Nicholas Culpeper was an English botanist , physician , and astrologer. He was the son of Nicholas Culpeper, a clergyman. Born on October 18th, 1616, tragically his father, the Reverend Nicholas Culpeper, died 13 days before his birth.

He went on to study divinity at Cambridge University until his childhood sweetheart, with whom he planned to elope, was killed by lightning. Disillusioned he became apprenticed to an apothecary called Francis Drake. He went on to run a pharmacy in the Halfway House in Spitalfields , London,

But, he was a radical republican and opposed to the "closed shop" of medicine. He believed that the use of Latin by doctors, lawyers and priests was a conspiracy to keep power and freedom away from the general public. He wished to make the knowledge of herbal remedies available to everyone, especially the poor who could ill afford to visit a physician. And to this end he published in English a translation of the Pharmacopoeia Londonesis of the Royal College of Physicians, calling it A Physical Directory, or a Translation of the London Dispensary . Of this work he said:

"I am writing for the Press a translation of the Physicians' medicine book from Latin into English so that all my fellow countrymen and apothecaries can understand what the Doctors write on their bills. Hitherto they made medicine a secret conspiracy, writing prescriptions in mysterious Latin to hide ignorance and to impress upon the patient. They want to keep their book a secret, not for everybody to know... "

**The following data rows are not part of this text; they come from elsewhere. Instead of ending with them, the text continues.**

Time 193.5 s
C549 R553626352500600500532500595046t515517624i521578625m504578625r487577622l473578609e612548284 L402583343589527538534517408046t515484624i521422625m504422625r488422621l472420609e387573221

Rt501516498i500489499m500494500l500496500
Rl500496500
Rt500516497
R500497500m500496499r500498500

This act of producing an unauthorized critical translation of the London Dispensatory made him the enemy of the physicians. The College counter-attacked in the periodical Mercurius Pragmaticus . They strongly disapproved of his translation:

The Pharmacopoeia was done (very filthily) into English by one Nicholas Culpeper who commenced the several degrees of Independency, Brownism, Anabaptism; admitted himself of John Goodwin's school (of all ungodliness) in Coleman Street; after that he turned Seeker, Manifestarian, and now has arrived at the battlement of an absolute Atheist, and by two years' drunken labour hath Gallimawfried the Apothecaries' book into nonsense, mixing every receipt therein with some scruples at least of Rebellion or Atheism, besides the danger of poisoning mens' bodies. And (to supply his drunkenness and lechery with a 30-shilling reward) endeavoured to bring into obloquy the famous Societies of Apothecaries and Chirurgeons.

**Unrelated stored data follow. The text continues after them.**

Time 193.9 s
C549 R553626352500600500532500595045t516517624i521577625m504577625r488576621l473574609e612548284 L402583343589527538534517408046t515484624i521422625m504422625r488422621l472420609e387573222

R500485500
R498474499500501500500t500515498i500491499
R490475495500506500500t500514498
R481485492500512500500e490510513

On 10 th January 1654 he died of tuberculosis at the age of 38. His greatest achievement was without a doubt his "Complete Herbal and English Physician .- being a complete method of physic, whereby a man may preserve his body in health, or cure himself, being sick, for three pence charge, with such things only as grow in England, they being most fit for English bodies”. This book remained the most popular guide for herbal medicine in England for over 250 years.

Quotations

"Culpeper, the man that first ranged the woods and climbed the mountains in search of medical and salutary herbs, undoubtedly merited the gratitude of posterity" . -- ( Dr. Johnson ).

Quotation from Nicholas Culpeper himself: "The liberty of our Commonwealth is most impaired by three sorts of men, priests, physicians, lawyers."

References

  • 1995. Culpeper's complete herbal. A book of natural remedies for ancient ills (Ware, Wordsworth edition).
  • 2004. The Herbalist: Nicholas Culpeper and the Fight for Medical Freedom. Benjamin Woolley. HarperCollins.